7. Traditional but liberal

Norway showcase a unique contrast between traditional and liberal. Norwegians adhere to their traditions even at modern times. They buy almost the same Norwegian products, showing their loyalty and nationalism. Shops are still closed on Sundays for rest and family time. Norway is a constitutional monarchy. This itself shows the traditional succession of power in the country. However, Norway is a free-loving liberal country. It has embraced modernity, trends, and new philosophies. Abortion is considered essential for protecting women's rights. Sex workers are not persecuted, but those who pays for them are. There have been talks to decriminalize drug possession and use in the near future. Communists gain seats in the Parliament, and even suspected neo-Nazists were allowed to freely conduct street parades and demonstrations. Norwegian Church is open for non-male priests. Same sex unions are legal, even cohabiting individuals have some form of judicial protection. End-of-life care highlights the importance of pain-free death over unnecessarily extending one's life. No one will be jailed with one criticize a religion as part of freedom of speech. Literally, one is allowed to the person who he or she wants to be, without being afraid of what others would say.

8. Health care system

Health care system in Norway is generally decentralized, free and well-functioning. One could literally undergo a necessary surgical procedure, be hospitalized for days, get specialized and advanced health supervision all at no cost. Those with chronic diseases or have pervasive health need for health equipments and medications get them either almost free, or at low cost. However, not all medications are free and at reduced price. The Directorate of Health decides which medications or interventions get public fund support, but there are generally few exceptions. Health care system is extremely generous and flexible suited for the health needs of its citizens. 

9. The Welfare State

The welfare state provides social benefits to those who are in need. The State ensures that any employee can not just easily lose job without access to some remedies. If one loses job, job seekers will be faciitated by the State to get necessarily training and competencies to be more prepared for the next job. Disabled individuals get life-long public support. Pension benefits are ensured by the State, ensured by the Norwegian Oil Fund. Children get support, as well some tax rebates for parents having young children. All of these on top of free education and health care.

10. The concept of "kos"

"Kos" is the Norwegian's counterpart of Danish "Hygge". This concept is based on how to create and maintain a cozy, warm environment. The concept can be applied to food, social interactions, events, places, and even individuals. It is quite difficult to describe in its fullest what "kos" is really about. I can not compare it any other concept present in another culture. From a simple weekend dinner "kos" to a winter cabin "kos", this concept varies from one person to another. Nonetheless, "kos" is the opposite of stress and high-paced environment. This focuses on how an individual would enjoy life here and now.
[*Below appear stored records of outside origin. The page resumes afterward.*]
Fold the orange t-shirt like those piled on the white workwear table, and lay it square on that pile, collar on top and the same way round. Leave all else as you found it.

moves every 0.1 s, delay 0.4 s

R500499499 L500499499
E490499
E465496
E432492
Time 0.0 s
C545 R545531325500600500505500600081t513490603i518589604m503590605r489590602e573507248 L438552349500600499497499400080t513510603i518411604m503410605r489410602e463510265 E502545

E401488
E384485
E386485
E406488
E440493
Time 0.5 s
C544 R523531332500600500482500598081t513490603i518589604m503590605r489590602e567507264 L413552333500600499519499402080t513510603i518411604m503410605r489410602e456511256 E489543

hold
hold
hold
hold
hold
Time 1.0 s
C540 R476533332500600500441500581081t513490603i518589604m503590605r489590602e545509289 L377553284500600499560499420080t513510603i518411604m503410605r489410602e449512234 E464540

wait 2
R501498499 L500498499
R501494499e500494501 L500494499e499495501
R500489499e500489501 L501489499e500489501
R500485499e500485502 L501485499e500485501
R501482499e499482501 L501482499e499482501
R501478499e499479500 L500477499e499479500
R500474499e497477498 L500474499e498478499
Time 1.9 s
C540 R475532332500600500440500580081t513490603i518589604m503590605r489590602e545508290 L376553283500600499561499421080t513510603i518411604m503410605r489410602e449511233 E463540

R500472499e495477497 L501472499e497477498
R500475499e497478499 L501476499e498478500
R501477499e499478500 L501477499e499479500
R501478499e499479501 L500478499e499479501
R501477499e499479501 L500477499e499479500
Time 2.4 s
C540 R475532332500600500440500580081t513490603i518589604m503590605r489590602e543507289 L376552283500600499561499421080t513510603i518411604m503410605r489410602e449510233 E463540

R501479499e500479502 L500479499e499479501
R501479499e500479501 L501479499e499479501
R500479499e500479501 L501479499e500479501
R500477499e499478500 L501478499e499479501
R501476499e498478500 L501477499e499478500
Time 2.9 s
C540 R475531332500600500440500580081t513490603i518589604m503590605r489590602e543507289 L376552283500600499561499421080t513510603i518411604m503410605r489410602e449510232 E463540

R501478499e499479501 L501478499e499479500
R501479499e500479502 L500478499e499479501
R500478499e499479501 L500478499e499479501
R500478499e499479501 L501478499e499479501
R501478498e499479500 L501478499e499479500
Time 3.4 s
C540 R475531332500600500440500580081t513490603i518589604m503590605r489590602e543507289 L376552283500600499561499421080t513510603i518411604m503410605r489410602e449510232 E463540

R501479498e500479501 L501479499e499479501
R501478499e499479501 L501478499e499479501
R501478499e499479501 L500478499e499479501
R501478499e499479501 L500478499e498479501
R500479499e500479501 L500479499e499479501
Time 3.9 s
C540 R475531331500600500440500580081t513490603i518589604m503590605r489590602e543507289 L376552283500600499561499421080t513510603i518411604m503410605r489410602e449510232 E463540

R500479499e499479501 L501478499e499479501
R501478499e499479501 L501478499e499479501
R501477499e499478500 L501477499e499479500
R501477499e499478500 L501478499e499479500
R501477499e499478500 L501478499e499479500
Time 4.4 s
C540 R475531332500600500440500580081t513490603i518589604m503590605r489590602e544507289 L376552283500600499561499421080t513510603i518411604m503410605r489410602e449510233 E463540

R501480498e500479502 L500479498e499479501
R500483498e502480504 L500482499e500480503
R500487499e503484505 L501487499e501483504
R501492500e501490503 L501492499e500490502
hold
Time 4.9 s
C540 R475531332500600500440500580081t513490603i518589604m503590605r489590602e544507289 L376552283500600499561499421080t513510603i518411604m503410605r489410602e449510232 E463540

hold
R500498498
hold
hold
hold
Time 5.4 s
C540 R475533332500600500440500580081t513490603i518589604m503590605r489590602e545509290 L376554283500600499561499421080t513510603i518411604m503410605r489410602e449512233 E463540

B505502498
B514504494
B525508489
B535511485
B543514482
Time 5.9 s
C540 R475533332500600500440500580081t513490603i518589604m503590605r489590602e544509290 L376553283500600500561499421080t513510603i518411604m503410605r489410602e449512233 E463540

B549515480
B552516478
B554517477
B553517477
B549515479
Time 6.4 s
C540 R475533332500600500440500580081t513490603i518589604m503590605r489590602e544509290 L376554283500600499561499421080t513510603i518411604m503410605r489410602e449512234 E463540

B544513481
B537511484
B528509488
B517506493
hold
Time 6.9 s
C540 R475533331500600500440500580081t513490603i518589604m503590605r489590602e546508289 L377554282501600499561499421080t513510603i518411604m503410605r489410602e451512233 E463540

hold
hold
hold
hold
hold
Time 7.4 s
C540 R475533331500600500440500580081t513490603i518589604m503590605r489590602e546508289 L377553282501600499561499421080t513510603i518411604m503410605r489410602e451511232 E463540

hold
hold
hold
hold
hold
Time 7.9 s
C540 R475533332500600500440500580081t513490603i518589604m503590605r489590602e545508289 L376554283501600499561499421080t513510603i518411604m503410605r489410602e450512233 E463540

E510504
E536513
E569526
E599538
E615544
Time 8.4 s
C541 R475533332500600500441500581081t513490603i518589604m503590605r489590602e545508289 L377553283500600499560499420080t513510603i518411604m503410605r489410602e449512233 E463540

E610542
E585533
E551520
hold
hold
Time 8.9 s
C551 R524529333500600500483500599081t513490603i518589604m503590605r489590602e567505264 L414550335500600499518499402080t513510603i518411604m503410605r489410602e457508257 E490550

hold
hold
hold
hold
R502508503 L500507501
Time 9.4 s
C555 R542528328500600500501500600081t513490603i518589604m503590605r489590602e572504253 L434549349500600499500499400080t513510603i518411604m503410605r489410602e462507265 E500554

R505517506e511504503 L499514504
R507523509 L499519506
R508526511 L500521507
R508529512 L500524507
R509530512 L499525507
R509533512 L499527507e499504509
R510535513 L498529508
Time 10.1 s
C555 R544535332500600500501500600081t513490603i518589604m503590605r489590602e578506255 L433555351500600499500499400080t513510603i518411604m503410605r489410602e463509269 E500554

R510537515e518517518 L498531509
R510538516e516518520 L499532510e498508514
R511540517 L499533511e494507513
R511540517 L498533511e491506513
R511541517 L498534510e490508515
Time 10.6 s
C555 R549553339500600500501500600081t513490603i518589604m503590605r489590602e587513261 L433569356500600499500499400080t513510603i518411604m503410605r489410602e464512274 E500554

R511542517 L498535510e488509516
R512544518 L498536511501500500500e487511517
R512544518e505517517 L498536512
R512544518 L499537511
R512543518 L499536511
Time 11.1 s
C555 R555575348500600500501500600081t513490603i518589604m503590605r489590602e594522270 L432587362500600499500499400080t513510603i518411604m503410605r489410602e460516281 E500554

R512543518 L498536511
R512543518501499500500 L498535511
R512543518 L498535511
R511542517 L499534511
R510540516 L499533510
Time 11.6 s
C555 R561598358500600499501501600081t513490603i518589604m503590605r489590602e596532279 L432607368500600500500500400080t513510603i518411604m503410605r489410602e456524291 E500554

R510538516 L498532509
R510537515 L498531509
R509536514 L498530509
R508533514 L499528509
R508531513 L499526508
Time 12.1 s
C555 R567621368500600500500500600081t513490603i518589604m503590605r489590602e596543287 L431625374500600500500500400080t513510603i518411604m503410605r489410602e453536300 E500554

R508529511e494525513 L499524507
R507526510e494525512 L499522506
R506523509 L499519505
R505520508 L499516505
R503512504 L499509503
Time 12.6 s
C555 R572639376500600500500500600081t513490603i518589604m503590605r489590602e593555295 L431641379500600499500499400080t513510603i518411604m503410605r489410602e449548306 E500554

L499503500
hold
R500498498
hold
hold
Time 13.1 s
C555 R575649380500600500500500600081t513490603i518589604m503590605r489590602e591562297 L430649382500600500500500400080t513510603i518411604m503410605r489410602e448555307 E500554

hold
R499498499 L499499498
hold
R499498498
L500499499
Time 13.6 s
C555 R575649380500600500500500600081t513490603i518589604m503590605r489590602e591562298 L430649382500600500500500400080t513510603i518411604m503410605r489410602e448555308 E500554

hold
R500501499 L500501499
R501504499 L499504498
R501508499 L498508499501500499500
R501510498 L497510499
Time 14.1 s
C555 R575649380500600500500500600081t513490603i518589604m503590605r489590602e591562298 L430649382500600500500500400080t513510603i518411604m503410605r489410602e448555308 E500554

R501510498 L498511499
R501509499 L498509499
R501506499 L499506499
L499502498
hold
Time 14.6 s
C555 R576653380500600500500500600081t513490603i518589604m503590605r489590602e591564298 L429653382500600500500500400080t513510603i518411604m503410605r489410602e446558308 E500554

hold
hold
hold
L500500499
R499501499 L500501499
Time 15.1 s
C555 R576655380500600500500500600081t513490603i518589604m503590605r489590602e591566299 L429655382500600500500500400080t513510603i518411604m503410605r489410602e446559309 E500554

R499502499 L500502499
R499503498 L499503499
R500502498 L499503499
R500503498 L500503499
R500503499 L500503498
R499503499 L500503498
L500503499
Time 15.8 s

Norway boasts of a highly-civilized and functioning society. The country has been in years ranked as one of the happiest, wealthiest country in the world. However, the Scandinavian country is far from being perfect. It has its flaws too, just like any another, but the Norwegian society strives hard to be better. It is quite obvious in all aspects, as it continuously embraces the values of freedom and equality as its core. For this, there is a reason to be optimistic for its citizens, and that includes me.